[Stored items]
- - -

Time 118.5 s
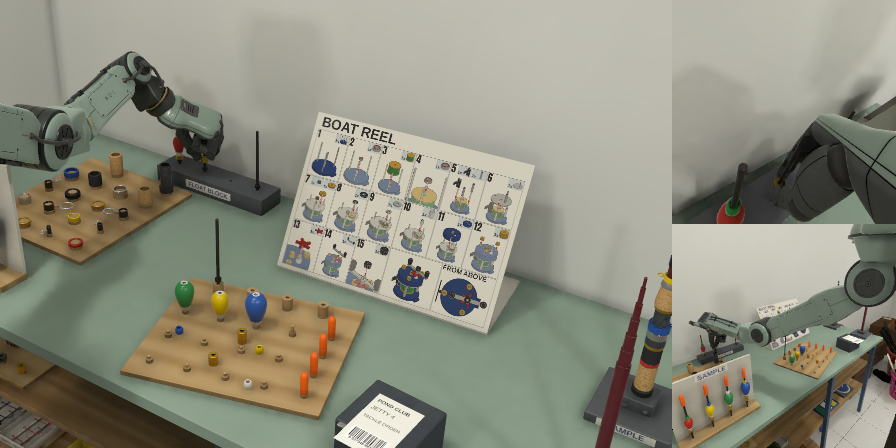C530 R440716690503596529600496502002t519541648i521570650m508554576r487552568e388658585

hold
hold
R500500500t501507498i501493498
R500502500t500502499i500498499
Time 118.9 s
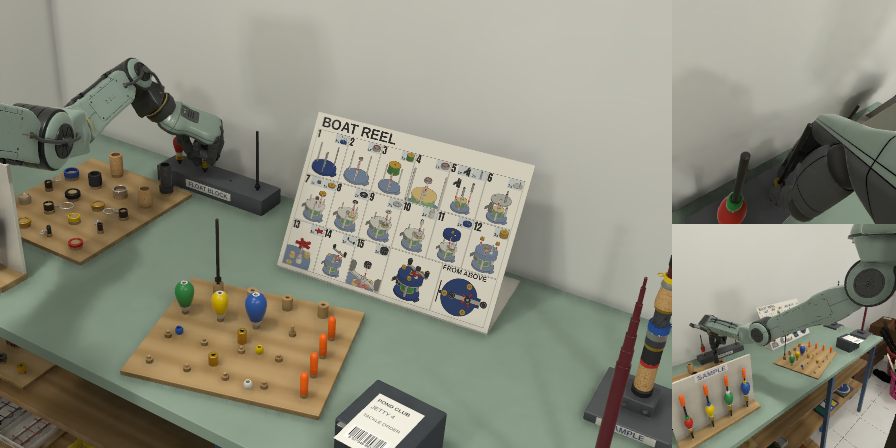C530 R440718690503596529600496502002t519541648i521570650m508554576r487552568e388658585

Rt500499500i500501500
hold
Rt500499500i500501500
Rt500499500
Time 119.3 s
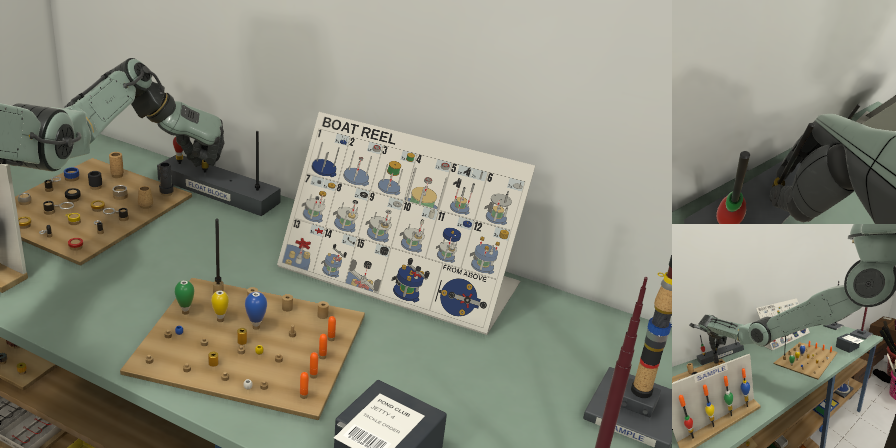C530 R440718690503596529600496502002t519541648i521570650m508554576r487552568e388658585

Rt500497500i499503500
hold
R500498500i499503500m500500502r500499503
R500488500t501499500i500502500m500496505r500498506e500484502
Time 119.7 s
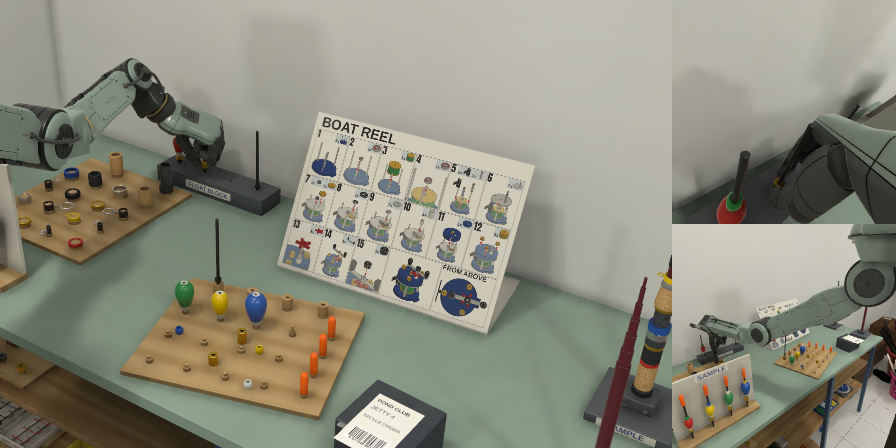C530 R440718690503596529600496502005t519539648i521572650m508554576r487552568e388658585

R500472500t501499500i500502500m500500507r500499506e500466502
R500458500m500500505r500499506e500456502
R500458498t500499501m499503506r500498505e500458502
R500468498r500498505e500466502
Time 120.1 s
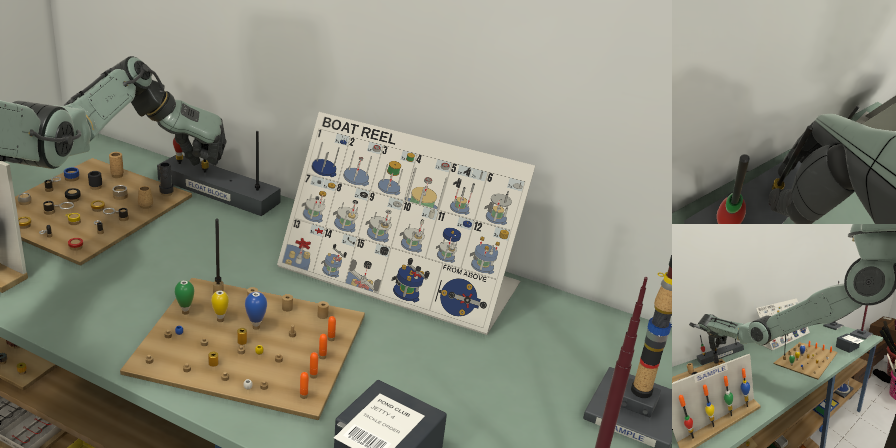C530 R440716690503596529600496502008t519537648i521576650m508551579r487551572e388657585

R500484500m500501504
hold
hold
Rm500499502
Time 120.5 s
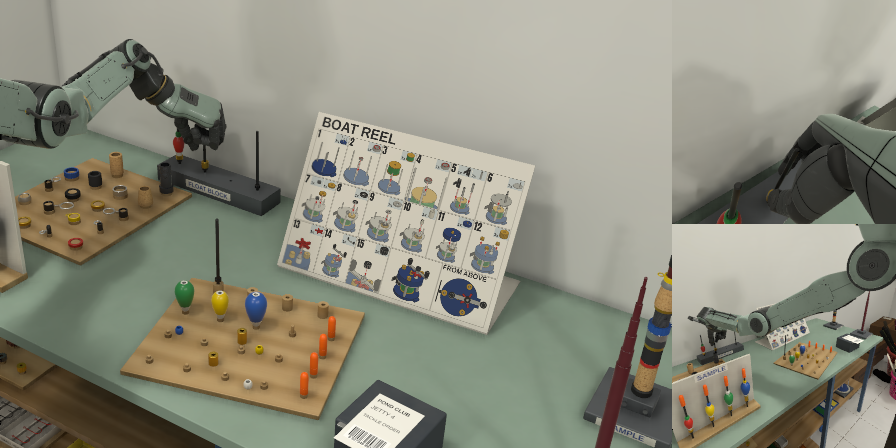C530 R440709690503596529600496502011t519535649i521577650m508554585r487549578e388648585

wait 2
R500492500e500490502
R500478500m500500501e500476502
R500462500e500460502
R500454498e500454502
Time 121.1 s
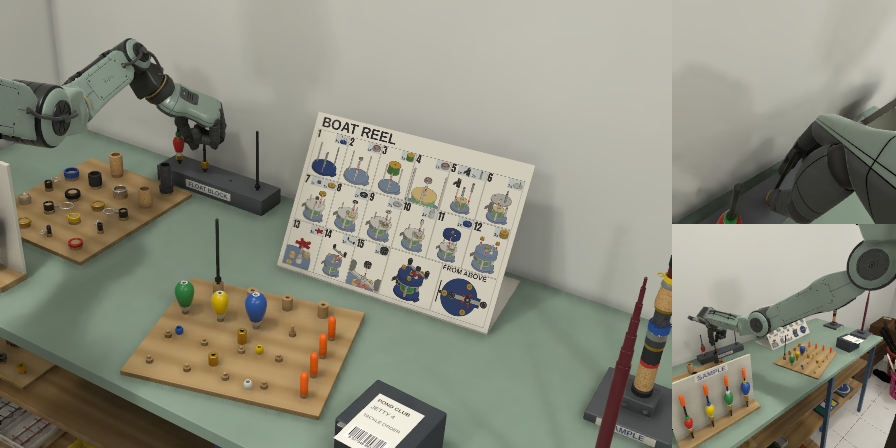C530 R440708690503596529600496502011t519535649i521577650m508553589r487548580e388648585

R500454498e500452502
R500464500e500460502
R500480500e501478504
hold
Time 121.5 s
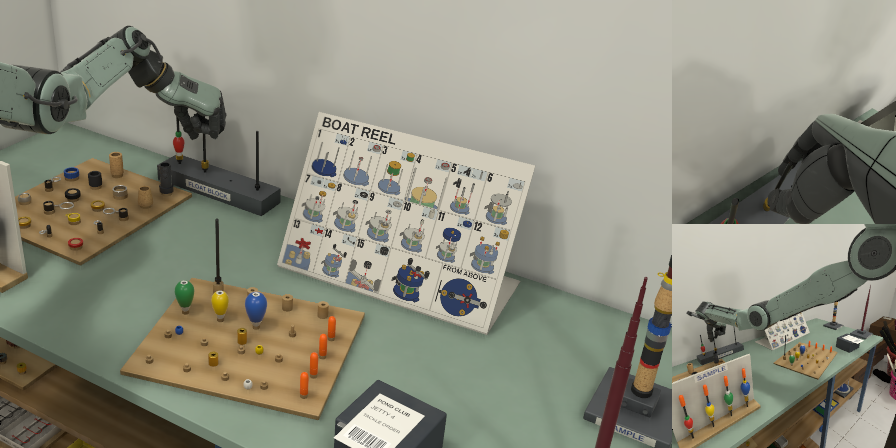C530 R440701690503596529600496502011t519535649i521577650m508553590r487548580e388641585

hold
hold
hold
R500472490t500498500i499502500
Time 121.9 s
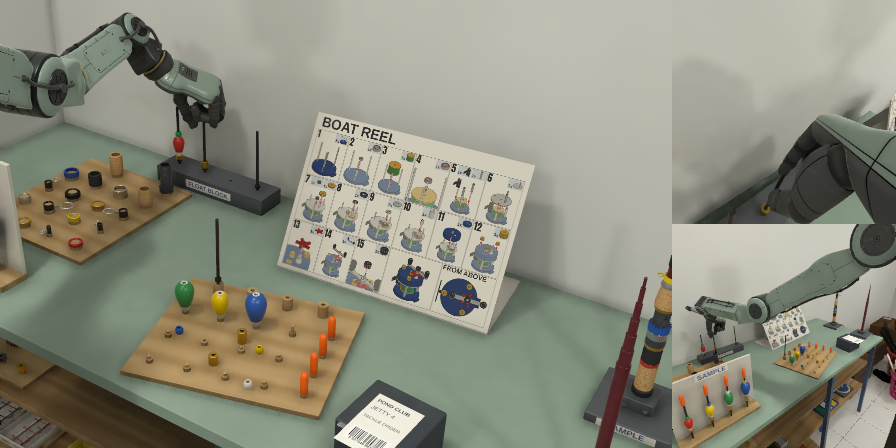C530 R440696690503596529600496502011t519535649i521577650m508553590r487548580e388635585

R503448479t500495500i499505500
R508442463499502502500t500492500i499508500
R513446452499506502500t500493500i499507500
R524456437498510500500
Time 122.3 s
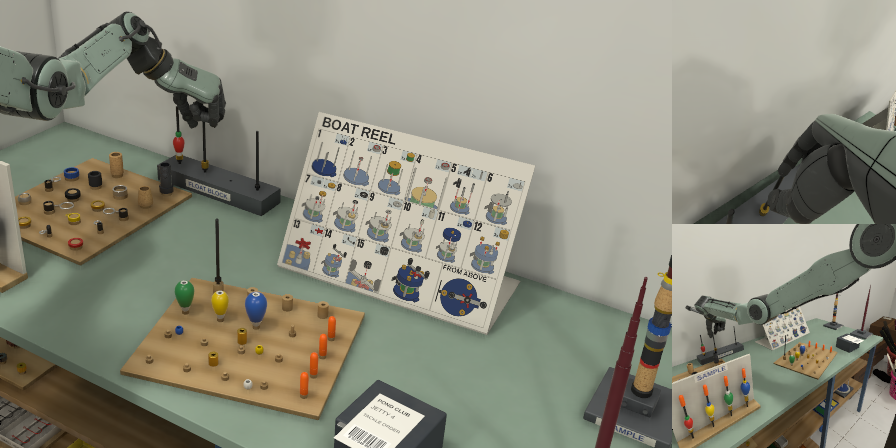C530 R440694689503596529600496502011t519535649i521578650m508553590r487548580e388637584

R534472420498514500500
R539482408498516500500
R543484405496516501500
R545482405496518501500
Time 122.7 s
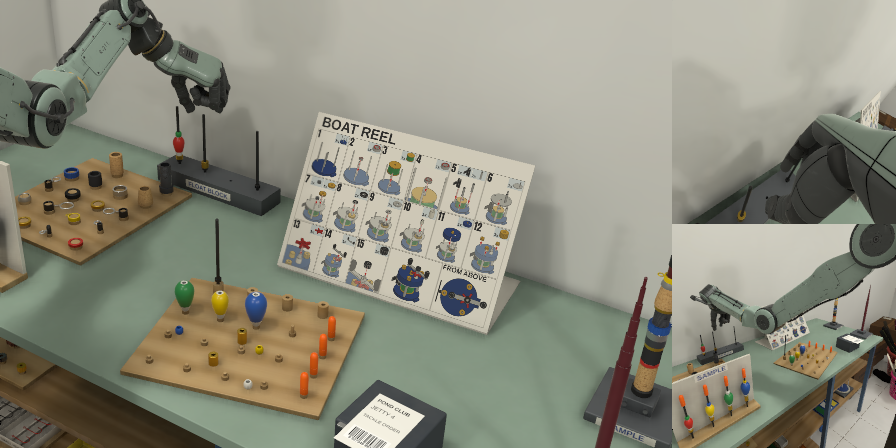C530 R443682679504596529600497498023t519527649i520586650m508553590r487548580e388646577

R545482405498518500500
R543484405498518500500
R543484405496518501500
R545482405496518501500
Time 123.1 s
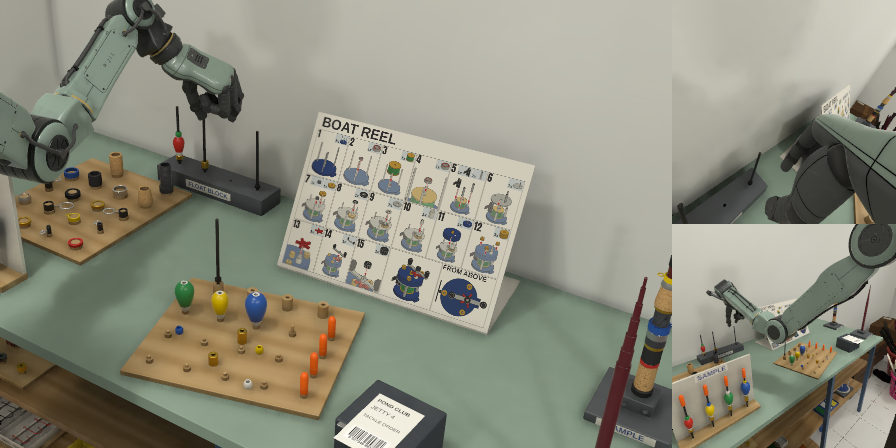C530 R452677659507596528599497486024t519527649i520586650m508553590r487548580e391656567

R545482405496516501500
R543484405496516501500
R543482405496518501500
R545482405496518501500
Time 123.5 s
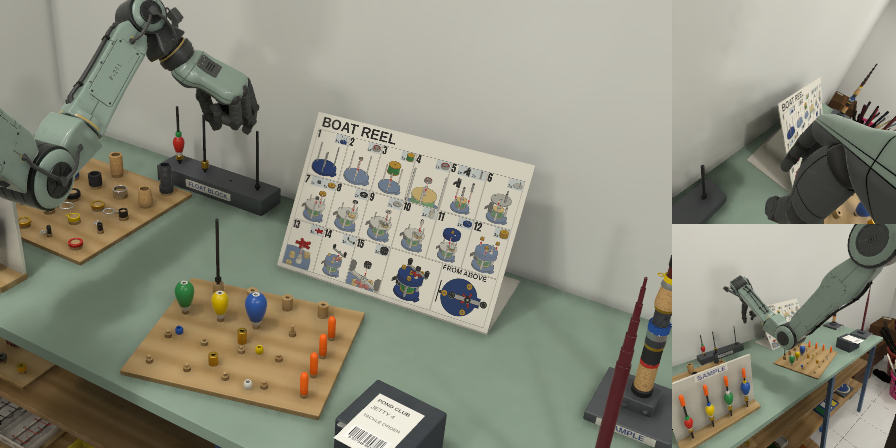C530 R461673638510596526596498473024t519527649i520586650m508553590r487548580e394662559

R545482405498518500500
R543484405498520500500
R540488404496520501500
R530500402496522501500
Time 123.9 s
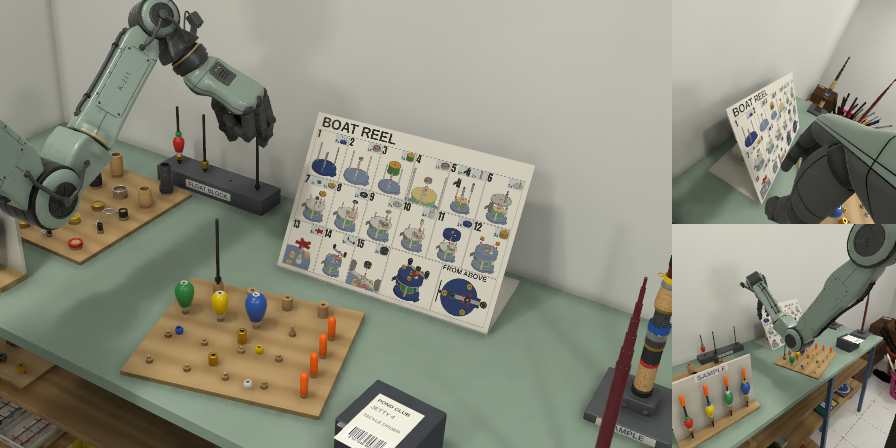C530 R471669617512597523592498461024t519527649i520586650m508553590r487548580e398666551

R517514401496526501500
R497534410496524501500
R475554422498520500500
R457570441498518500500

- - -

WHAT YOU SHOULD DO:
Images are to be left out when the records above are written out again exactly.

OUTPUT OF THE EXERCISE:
Time 118.5 s
C530 R440716690503596529600496502002t519541648i521570650m508554576r487552568e388658585

hold
hold
R500500500t501507498i501493498
R500502500t500502499i500498499
Time 118.9 s
C530 R440718690503596529600496502002t519541648i521570650m508554576r487552568e388658585

Rt500499500i500501500
hold
Rt500499500i500501500
Rt500499500
Time 119.3 s
C530 R440718690503596529600496502002t519541648i521570650m508554576r487552568e388658585

Rt500497500i499503500
hold
R500498500i499503500m500500502r500499503
R500488500t501499500i500502500m500496505r500498506e500484502
Time 119.7 s
C530 R440718690503596529600496502005t519539648i521572650m508554576r487552568e388658585

R500472500t501499500i500502500m500500507r500499506e500466502
R500458500m500500505r500499506e500456502
R500458498t500499501m499503506r500498505e500458502
R500468498r500498505e500466502
Time 120.1 s
C530 R440716690503596529600496502008t519537648i521576650m508551579r487551572e388657585

R500484500m500501504
hold
hold
Rm500499502
Time 120.5 s
C530 R440709690503596529600496502011t519535649i521577650m508554585r487549578e388648585

wait 2
R500492500e500490502
R500478500m500500501e500476502
R500462500e500460502
R500454498e500454502
Time 121.1 s
C530 R440708690503596529600496502011t519535649i521577650m508553589r487548580e388648585

R500454498e500452502
R500464500e500460502
R500480500e501478504
hold
Time 121.5 s
C530 R440701690503596529600496502011t519535649i521577650m508553590r487548580e388641585

hold
hold
hold
R500472490t500498500i499502500
Time 121.9 s
C530 R440696690503596529600496502011t519535649i521577650m508553590r487548580e388635585

R503448479t500495500i499505500
R508442463499502502500t500492500i499508500
R513446452499506502500t500493500i499507500
R524456437498510500500
Time 122.3 s
C530 R440694689503596529600496502011t519535649i521578650m508553590r487548580e388637584

R534472420498514500500
R539482408498516500500
R543484405496516501500
R545482405496518501500
Time 122.7 s
C530 R443682679504596529600497498023t519527649i520586650m508553590r487548580e388646577

R545482405498518500500
R543484405498518500500
R543484405496518501500
R545482405496518501500
Time 123.1 s
C530 R452677659507596528599497486024t519527649i520586650m508553590r487548580e391656567

R545482405496516501500
R543484405496516501500
R543482405496518501500
R545482405496518501500
Time 123.5 s
C530 R461673638510596526596498473024t519527649i520586650m508553590r487548580e394662559

R545482405498518500500
R543484405498520500500
R540488404496520501500
R530500402496522501500
Time 123.9 s
C530 R471669617512597523592498461024t519527649i520586650m508553590r487548580e398666551

R517514401496526501500
R497534410496524501500
R475554422498520500500
R457570441498518500500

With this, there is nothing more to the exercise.